なお、払出制御コマンドは、払出制御手段が認識可能に1回だけ送出される。認識可能とは、この例では、INT信号がオン状態になることであり、認識可能に1回だけ送出されるとは、この例では、払出制御信号の1バイト目および2バイト目のそれぞれに応じてINT信号が1回だけオン状態になることである。
なお、図20に示すように、払出制御コマンドを1バイト構成としてもよい。その場合、8ビットの払出制御信号CD〜CD7によって払出制御コマンドが出力される。そして、払出制御信号が出力されているときに、INT信号がオン(この例ではローレベル)になる。INT信号のオン期間は例えば1μs以上である。払出制御手段は、INT信号に応じた割込処理によって払出制御信号CD〜CD7を入力する。
次に、遊技制御手段以外の電気部品制御手段において各処理が行われる場合の例として、払出制御手段においてデータ保存や復旧などが行われる場合について説明する。
図21は、払出制御用CPU371周りの一構成例を示すブロック図である。図21に示すように、第1の電源監視回路(第1の電源監視手段)からの電圧低下信号が、バッファ回路960を介して払出制御用CPU371のマスク不能割込端子(XNMI端子)に接続されている。第1の電源監視回路は、遊技機が使用する各種直流電源のうちのいずれかの電源の電圧を監視して電源電圧低下を検出する回路である。この実施の形態では、VSLの電源電圧を監視して電圧値が所定値以下になるとローレベルの電圧低下信号を発生する。VSLは、遊技機で使用される直流電圧のうちで最大のものであり、この例では+30Vである。従って、払出制御用CPU371は、割込処理によって電源断の発生を確認することができる
払出制御用CPU371のCLK/TRG2端子には、主基板31からのINT信号が接続されている。CLK/TRG2端子にクロック信号が入力されると、払出制御用CPU371に内蔵されているタイマカウンタレジスタCLK/TRG2の値がダウンカウントされる。そして、レジスタ値が0になると割込が発生する。従って、タイマカウンタレジスタCLK/TRG2の初期値を「1」に設定しておけば、INT信号の入力に応じて割込が発生することになる。
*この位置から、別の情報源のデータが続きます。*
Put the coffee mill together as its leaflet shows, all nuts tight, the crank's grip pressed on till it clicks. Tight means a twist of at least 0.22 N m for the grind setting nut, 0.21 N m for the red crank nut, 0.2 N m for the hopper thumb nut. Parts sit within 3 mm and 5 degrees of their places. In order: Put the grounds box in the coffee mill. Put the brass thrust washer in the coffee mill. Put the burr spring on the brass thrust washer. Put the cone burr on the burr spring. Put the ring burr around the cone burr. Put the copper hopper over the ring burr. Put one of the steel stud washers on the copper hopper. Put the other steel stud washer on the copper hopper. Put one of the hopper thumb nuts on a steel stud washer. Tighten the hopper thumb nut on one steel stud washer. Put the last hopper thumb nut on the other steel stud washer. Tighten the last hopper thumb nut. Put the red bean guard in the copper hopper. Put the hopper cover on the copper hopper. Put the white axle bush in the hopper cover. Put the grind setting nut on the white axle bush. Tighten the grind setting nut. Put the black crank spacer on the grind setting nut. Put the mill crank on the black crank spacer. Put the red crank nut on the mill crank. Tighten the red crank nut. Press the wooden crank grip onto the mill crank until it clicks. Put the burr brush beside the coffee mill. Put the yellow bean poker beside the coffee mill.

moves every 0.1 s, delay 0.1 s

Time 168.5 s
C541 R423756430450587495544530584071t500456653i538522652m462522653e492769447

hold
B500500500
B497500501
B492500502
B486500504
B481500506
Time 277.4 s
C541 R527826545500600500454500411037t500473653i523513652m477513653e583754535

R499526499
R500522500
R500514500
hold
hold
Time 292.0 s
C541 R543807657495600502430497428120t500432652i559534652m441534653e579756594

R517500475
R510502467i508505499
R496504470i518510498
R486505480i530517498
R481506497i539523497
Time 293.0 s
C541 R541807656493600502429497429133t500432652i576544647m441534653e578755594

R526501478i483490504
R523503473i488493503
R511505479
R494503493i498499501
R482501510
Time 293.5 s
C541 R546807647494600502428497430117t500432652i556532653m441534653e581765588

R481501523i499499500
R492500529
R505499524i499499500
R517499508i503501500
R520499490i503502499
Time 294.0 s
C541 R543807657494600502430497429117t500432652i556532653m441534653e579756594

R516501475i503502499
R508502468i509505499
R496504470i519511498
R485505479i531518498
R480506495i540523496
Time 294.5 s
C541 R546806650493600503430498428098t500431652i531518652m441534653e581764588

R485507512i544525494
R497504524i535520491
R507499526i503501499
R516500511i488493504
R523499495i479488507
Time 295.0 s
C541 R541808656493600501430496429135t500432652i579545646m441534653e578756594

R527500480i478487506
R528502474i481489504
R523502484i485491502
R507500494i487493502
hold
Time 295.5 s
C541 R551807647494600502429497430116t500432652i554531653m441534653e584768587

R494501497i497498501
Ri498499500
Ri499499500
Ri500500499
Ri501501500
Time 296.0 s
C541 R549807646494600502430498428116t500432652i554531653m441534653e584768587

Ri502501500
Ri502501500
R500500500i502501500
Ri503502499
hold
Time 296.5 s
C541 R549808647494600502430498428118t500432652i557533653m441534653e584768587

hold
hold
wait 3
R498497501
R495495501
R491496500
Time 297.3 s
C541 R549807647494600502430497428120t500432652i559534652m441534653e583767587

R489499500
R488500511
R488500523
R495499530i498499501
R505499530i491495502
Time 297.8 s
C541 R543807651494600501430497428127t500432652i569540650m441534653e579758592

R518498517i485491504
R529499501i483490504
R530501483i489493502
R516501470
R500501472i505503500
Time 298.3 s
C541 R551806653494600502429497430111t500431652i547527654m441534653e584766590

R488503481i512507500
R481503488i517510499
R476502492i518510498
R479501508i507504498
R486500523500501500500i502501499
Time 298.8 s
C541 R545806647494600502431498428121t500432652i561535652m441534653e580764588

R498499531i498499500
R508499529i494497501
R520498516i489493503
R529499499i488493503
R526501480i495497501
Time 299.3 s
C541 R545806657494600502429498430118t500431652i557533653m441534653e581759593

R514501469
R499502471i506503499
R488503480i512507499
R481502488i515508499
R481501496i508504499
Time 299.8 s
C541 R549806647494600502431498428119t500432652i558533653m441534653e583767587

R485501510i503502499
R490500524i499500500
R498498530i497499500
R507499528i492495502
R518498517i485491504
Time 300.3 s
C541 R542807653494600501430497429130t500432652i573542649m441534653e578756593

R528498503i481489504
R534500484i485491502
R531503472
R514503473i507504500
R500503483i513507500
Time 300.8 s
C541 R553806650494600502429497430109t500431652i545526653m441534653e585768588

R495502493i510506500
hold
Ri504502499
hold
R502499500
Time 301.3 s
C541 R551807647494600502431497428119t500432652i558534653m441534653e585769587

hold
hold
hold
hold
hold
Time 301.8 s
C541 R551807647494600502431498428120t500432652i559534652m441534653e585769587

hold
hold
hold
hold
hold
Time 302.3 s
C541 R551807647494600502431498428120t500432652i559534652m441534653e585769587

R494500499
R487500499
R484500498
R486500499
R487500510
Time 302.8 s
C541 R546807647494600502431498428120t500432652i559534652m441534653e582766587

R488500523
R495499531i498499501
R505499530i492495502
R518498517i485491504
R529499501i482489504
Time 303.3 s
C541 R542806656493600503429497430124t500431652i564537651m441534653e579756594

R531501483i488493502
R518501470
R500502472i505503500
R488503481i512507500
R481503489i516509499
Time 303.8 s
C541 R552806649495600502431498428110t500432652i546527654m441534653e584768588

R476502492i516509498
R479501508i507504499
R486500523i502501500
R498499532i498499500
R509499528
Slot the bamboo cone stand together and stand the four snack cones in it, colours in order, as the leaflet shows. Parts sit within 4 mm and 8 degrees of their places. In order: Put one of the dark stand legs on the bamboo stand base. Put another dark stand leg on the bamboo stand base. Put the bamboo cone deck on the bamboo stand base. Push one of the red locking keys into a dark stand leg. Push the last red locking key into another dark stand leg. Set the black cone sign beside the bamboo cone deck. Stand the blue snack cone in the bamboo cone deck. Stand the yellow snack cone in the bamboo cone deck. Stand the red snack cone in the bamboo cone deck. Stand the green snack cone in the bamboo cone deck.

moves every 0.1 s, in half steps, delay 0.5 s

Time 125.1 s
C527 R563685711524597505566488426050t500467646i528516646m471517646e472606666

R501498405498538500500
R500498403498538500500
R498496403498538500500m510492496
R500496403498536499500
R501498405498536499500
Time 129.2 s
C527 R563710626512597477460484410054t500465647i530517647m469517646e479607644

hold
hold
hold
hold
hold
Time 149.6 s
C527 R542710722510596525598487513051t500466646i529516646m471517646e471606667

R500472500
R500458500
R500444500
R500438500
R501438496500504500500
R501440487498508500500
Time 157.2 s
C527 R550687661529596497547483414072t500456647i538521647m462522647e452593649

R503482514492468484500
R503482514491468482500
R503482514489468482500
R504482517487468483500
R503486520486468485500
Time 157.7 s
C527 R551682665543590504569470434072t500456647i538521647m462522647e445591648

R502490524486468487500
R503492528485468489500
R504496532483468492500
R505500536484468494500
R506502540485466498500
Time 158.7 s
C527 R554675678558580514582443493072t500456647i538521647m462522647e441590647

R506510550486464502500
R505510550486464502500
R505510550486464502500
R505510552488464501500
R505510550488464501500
払出制御基板37には、システムリセット回路975も搭載されているが、この実施の形態では、システムリセット回路975は、第2の電源監視回路(第2の電源監視手段)も兼ねている。すなわち、リセットIC976は、電源投入時に、外付けのコンデンサに容量で決まる所定時間だけ出力をローレベルとし、所定時間が経過すると出力をハイレベルにする。また、リセットIC976は、電源基板910に搭載されている第1の電源監視回路が監視する電源電圧と等しい電源電圧であるVSLの電源電圧を監視して電圧値が所定値(例えば+9V)以下になるとローレベルの電圧低下信号を発生する。従って、電源断時には、リセットIC976からの電圧低下信号がローレベルになることによって払出制御用CPU371がシステムリセットされる。なお、図21に示すように、電圧低下信号はリセット信号と同じ出力信号である。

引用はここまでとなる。